Compute is another barrier. Large multimodal models require significant processing power, yet robots need quick responses with limited onboard energy. Latency that is acceptable for a chatbot can be dangerous for a machine balancing on two legs or working near people. Companies are therefore investing heavily in edge chips and compact inference systems that can process sensor data locally rather than relying entirely on cloud connections.
China’s role is increasingly important. Domestic reporting and market analysis suggest a surge of financing into embodied intelligence companies, with robotics startups benefiting from a wider national push to commercialize AI and advanced manufacturing. The country’s advantage lies not only in software research, but in its ability to scale hardware through established electronics, battery, motor and component ecosystems.

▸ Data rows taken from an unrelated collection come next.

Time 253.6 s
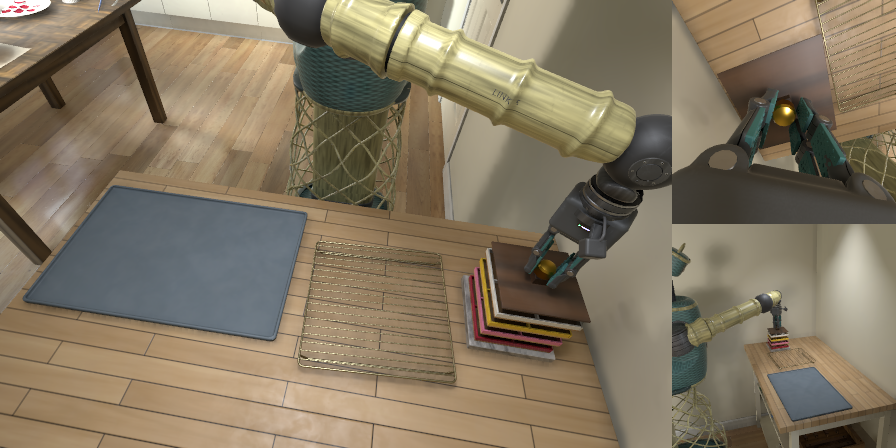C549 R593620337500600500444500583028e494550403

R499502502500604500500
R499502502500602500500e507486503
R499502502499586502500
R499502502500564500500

Early deployments will be narrow, supervised and industrial
Despite the excitement around humanoid robots, the first large-scale commercial gains are likely to come from constrained settings rather than open-ended home use. Warehouses, factories, power plants and hospitals offer clearer tasks, controlled operating zones and measurable returns. Robots can be trained to inspect gauges, move bins, sort parcels, deliver supplies or support repetitive handling under human supervision.
Consumer robots remain a harder market. Startups are beginning to offer home robots for chores such as tidying, folding laundry or making beds, but these systems remain expensive and limited. A household is one of the most unpredictable environments for a robot: objects vary constantly, pets and children move unexpectedly, and users expect high reliability at consumer prices.
There are also social and ethical questions. Humanoid robots built for care, companionship or domestic work raise concerns about privacy, emotional dependency, surveillance and data collection inside intimate spaces. In China, Ubtech’s lifelike UWorld U1 robot has drawn attention not only for its human-like design, but also for plans involving 3D facial reconstruction and voice technology, raising questions about consent and the commercialization of simulated human presence.
For now, the most realistic path is gradual adoption. Companies will deploy robots in narrowly defined jobs, measure safety and productivity, then expand capabilities as models improve. Human oversight will remain central, especially in healthcare, logistics and manufacturing. The near-term future is less likely to be fully autonomous humanoids replacing workers wholesale than mixed environments where people supervise fleets of specialized machines.
Still, the strategic direction is unmistakable. The AI industry is expanding from language and images into movement and manipulation. If companies can overcome the engineering, safety and cost barriers, embodied AI could become one of the defining technologies of the next decade, reshaping not only how businesses automate work but how people interact with machines in everyday life.